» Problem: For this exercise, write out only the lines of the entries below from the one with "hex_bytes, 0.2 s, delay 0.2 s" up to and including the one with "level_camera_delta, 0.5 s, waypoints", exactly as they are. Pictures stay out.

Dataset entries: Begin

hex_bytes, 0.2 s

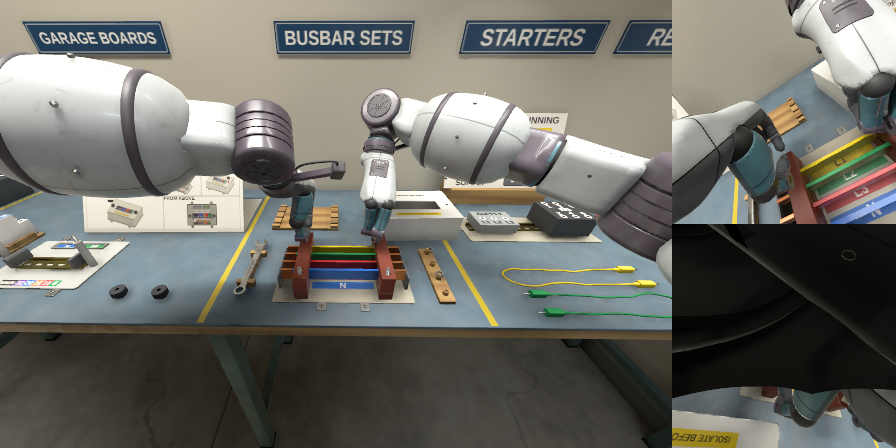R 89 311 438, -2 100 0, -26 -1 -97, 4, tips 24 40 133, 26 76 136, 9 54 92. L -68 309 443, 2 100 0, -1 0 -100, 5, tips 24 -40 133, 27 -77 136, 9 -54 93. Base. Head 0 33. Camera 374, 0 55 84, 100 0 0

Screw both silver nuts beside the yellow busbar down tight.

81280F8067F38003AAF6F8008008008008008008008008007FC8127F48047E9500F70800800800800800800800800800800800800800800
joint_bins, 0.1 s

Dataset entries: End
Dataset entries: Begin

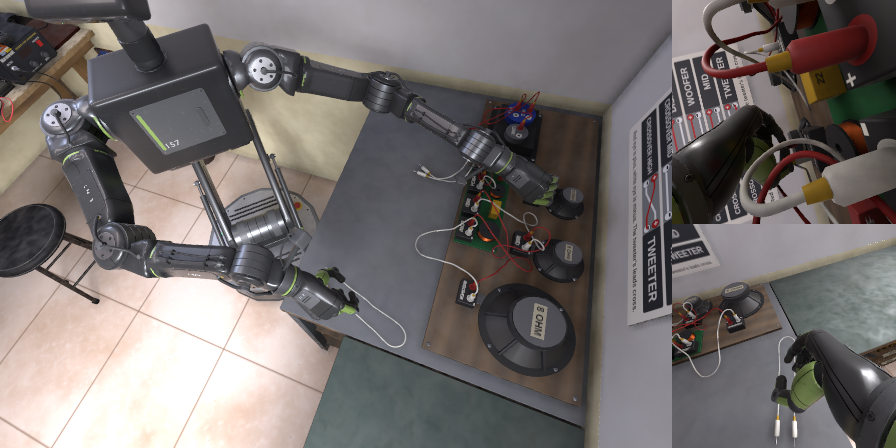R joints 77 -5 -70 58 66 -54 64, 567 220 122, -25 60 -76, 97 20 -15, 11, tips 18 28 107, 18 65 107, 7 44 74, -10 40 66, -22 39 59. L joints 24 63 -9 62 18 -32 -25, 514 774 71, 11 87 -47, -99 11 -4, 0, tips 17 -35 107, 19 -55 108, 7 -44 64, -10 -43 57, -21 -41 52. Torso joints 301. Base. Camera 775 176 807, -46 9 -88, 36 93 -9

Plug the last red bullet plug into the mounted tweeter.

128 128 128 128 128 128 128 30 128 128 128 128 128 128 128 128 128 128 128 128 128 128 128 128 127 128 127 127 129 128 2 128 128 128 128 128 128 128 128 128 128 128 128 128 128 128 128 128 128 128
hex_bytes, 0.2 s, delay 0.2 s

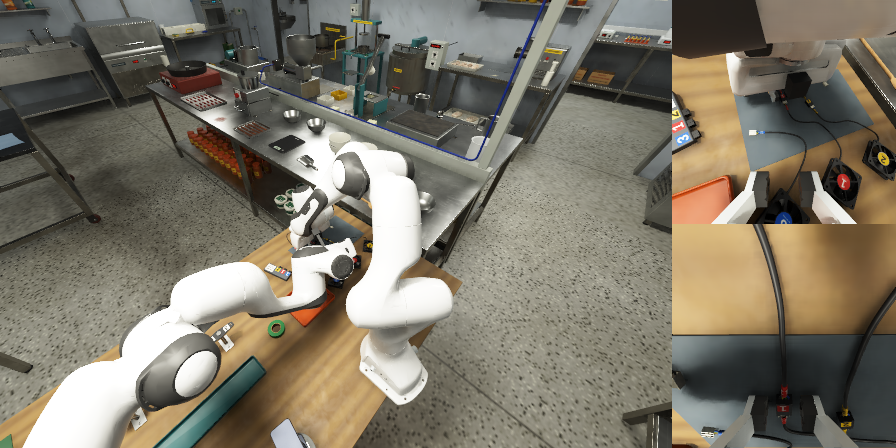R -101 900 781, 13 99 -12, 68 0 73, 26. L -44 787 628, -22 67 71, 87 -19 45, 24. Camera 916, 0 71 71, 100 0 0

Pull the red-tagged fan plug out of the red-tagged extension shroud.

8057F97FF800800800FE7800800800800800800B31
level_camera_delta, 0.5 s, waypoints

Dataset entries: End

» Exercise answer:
hex_bytes, 0.2 s, delay 0.2 s

R -101 900 781, 13 99 -12, 68 0 73, 26. L -44 787 628, -22 67 71, 87 -19 45, 24. Camera 916, 0 71 71, 100 0 0

Pull the red-tagged fan plug out of the red-tagged extension shroud.

8057F97FF800800800FE7800800800800800800B31
level_camera_delta, 0.5 s, waypoints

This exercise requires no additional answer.